Security Principles

There is an interesting webinar published by Chess Wise on their mymesh network. It is a good and informative webinar, but at 9m30s mark it really caused my eyebrows to rise. This is when they started discussing security, explaining and defending their proprietary "by obscurity" architecture.
"...we inject our secret keys into the modules..."
Excuse me, what?

First of all, there is nothing like injecting a key. You can inject a COPY of a key, but not the key itself. What it means is the OTHER COPY of the key stays with the company. In other words: Chess has access to all networks. By design. Many other people can too, as it is unknown what security measures and processes they have internally to protect the keys. Do their employees have access to the keys? are the keys backed up? Who has access to backups?  How can they ensure there were or will be no leaks? What would you say if the manufacturer of your door lock (or a local locksmith) had copies of keys for all the locks they sold? Would that be secure?

Kerckhoffs's principle / Shannon's maxim: answers to these questions shouldn't be a secret. What should be secret are those keys.

This is one of the most fundamental problems we aimed at solving in Bluetooth Mesh provisioning protocol. We never ever ever wanted the manufacturers to have anything to do with what security keys are used by networks. Yes, each Bluetooth mesh device has a secret key, the Device Key. But that key is not given to the device by anyone. It is created by the device itself, by deriving it from an ephemeral value called ECDHSecret, which itself is a result of fairly complex elliptic curve computations. For details, see Section 5 (Provisioning) in the Mesh Profile specification.

Which brings me to the other point: the implicit security guarantee of open systems. The gentleman on the webinar kept saying something along the lines of:
 "we can't tell you how it works, as it is proprietary, but trust us, it is secure"
So the question is why should my only option be to unconditionally trust them? Not that their intentions are immediately evil. But they might have simply overlooked a thing or two. And since nobody could ever review their architecture, we know nothing about the security of it, just that the two guys look decent and seem to be nice overall. And by the way, undeniably they will have copies of my keys...

But imagine you are a big property manager, with thousands, or even millions of square feet (or meters, depending on geography) and you are about to contract the system from the company that claims it’s secure, but there is no way to validate that claim. Would you accept such a risk? Unlikely... Security is hard, and open architecture is fundamental to it. Open, meaning it could have been analyzed by a number of independent researchers who validated it to be solid. It is like the FAA and other agencies analyzing the airworthiness of an aircraft, based on the documents provided by a manufacturer. The 737-MAX case has taught us what may happen if this process is not fully independent nor open.

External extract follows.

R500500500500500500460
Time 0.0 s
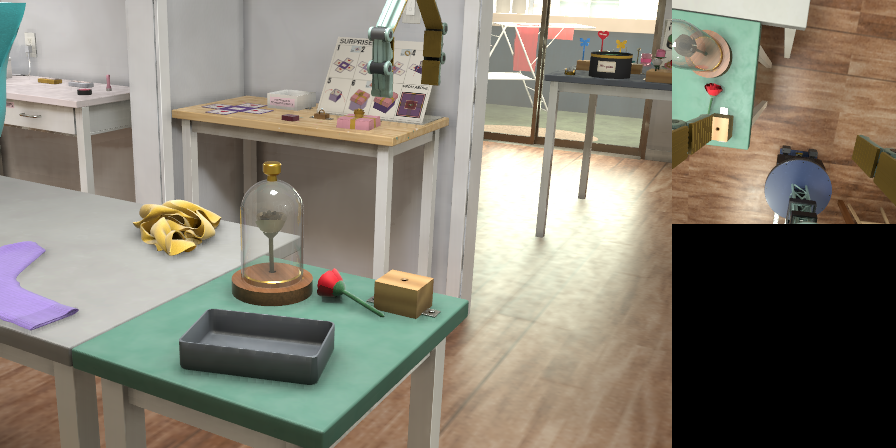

To summarize, here are several security principles that should be followed for a secure network:
  • The keys to devices and networks should never be known to manufacturers. 
  • The system architecture should be open, so that it can be analyzed and verified by independent security researchers.
  • The design should never use any hard-coded security material.
  • Private keys should never live outside of a secured device storage. Injecting them from outside is a principal violation of security. It essentially means the keys are not private anymore.